No es exagerado afirmar, así, que la búsqueda de nuevas rutas comerciales posterior a la Edad Media, pudo tener lugar en parte gracias a la cannabis, cultivada y utilizada como cáñamo para la fabricación de textiles y cordajes de gran resistencia y confiabilidad. Tales productos permitieron la construcción de embarcaciones capaces de recorrer distancias imposibles de imaginar hasta antes de ese tiempo. Ello permitió a las nacientes potencias europeas competir por la conquista económica del mundo.
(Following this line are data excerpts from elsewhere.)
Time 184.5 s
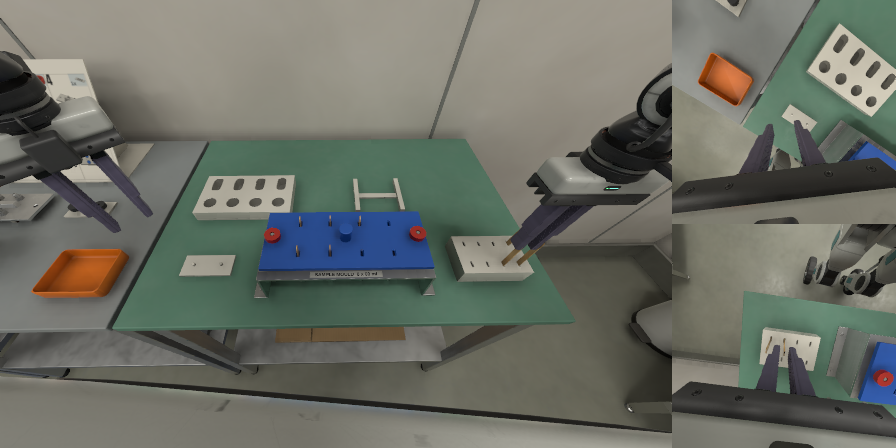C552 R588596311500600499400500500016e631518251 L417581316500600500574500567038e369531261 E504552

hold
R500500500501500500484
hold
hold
Aun cuando en Europa los usos psicoactivos de la planta eran conocidos -si bien limitados a prácticas paganas-, en América fue gracias a las culturas nativas, ampliamente entrenadas en el conocimiento botánico, que comenzó a ser utilizada con fines no industriales que llevaron rápidamente, también, a su demonización, ya que tales usos se asociaron con prácticas paganas de los pueblos originarios.
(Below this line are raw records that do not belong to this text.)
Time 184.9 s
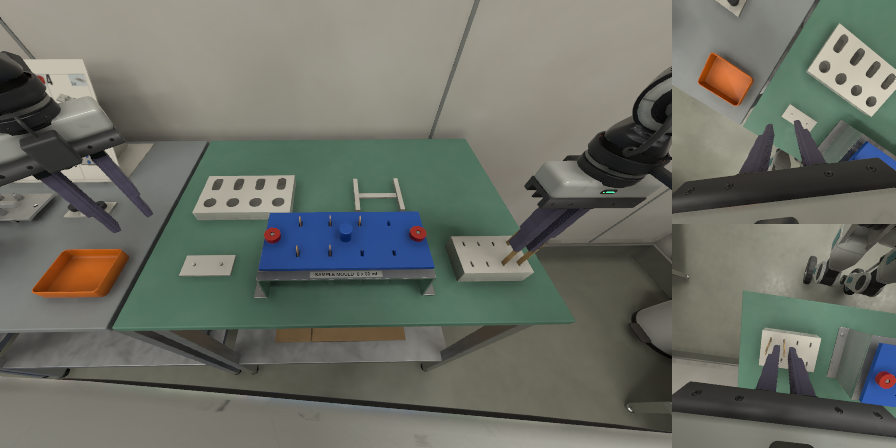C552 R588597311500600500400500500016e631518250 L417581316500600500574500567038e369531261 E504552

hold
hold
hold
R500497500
A pesar de esta demonización de sus usos rituales y herbolarios, que llevó a emitir edictos que castigaban las “prácticas idolátricas” con los pipiltzintzintli, existió, desde el siglo XVI, la intención manifiesta de sembrar cáñamo en lo que entonces se denominaba Las Indias. Esta intención es evidente en la cantidad de edictos, reales órdenes y disposiciones que durante dos siglos dispusieron la siembra de cáñamo en los territorios recién conquistados.

La expansión de la cannabis en el continente americano tuvo así un carácter fundamentalmente económico. En el caso de México, el cáñamo llegó primero con la navegación por el Océano Atlántico. Conforme crecían los vínculos comerciales con otras regiones del mundo (en la segunda mitad del siglo XVI comenzó a llegar por el Pacífico la Nao de China, proveniente de Manila, y con ella nuevas variedades de la planta); estas semillas comenzaron a mezclarse en la costa occidental de la Nueva España, dando lugar a variedades ahora mundialmente famosas, como la Acapulco Golden, la Azorrillada Oaxaqueña o la Punto Rojo de Sinaloa.
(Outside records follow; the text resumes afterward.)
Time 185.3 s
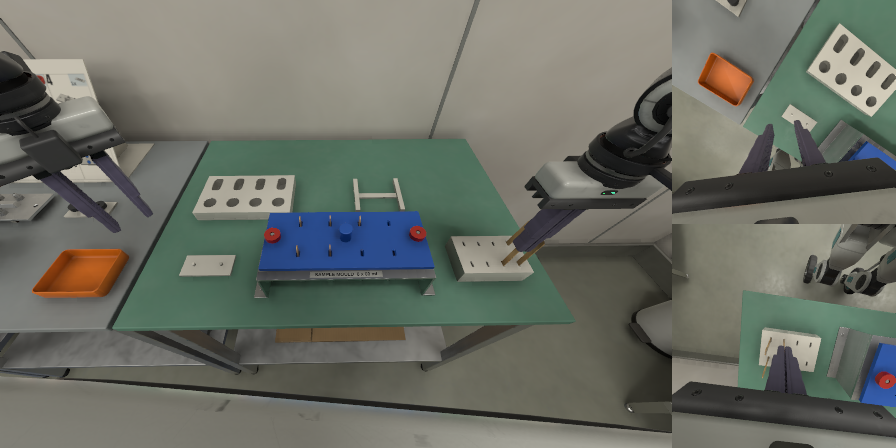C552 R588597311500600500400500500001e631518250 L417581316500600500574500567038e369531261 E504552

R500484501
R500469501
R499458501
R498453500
Más allá del debate sobre los usos psicoactivos, los productos obtenidos de la cannabis han estado desde entonces entre nosotros y continúan presentes de muchas maneras. En los tratados comerciales de México -con América del Norte, con la Unión Europea, con Chile o con Japón-, los productos de cáñamo están contemplados bajo distintas modalidades: papel, textiles, cordajes, suplementos alimenticios, cosméticos, materiales de construcción, etc. Nuestras leyes, sin embargo, no toman en cuenta los diferentes usos de la planta y sigue prohibida en su totalidad. Por ello, hoy nos encontramos en una circunstancia en la que podemos importar y comercializar los productos industriales del cáñamo sin poder producirlos legalmente. Una limitación económica autoinflingida que sin duda es necesario revisar.

Vale la pena mencionar, en este sentido, que el cultivo del cáñamo supone una industria medioambientalmente sustentable que representa una alternativa a productos y materias primas cuyo impacto negativo es conocido, como la deforestación producida para la elaboración de papel.

Es importante, por lo tanto, hacer énfasis en que la legalización de la cannabis va mucho más allá del uso de la mariguana. Una regulación integral de la misma permitiría al país abrir una nueva industria con amplio potencial de crecimiento, de la que el desarrollo de comunidades rurales podría verse altamente beneficiado. Es hora de que el país deje los atavismos morales que pesan sobre la cannabis y asuma que la planta puede ser el nuevo motor económico que el país necesita con tanta urgencia.